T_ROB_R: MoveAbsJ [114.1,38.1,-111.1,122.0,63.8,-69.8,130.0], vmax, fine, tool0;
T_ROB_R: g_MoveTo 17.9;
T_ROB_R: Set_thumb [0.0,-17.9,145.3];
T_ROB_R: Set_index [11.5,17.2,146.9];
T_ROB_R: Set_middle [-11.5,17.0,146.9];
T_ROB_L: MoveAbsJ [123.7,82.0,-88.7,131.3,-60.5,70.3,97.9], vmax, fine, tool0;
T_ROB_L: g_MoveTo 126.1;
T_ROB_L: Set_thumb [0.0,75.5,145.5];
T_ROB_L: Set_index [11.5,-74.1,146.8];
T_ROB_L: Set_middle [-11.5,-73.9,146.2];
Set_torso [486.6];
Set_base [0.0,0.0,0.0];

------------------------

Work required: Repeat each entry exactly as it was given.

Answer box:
T_ROB_R: MoveAbsJ [114.1,38.1,-111.1,122.0,63.8,-69.8,130.0], vmax, fine, tool0;
T_ROB_R: g_MoveTo 17.9;
T_ROB_R: Set_thumb [0.0,-17.9,145.3];
T_ROB_R: Set_index [11.5,17.2,146.9];
T_ROB_R: Set_middle [-11.5,17.0,146.9];
T_ROB_L: MoveAbsJ [123.7,82.0,-88.7,131.3,-60.5,70.3,97.9], vmax, fine, tool0;
T_ROB_L: g_MoveTo 126.1;
T_ROB_L: Set_thumb [0.0,75.5,145.5];
T_ROB_L: Set_index [11.5,-74.1,146.8];
T_ROB_L: Set_middle [-11.5,-73.9,146.2];
Set_torso [486.6];
Set_base [0.0,0.0,0.0];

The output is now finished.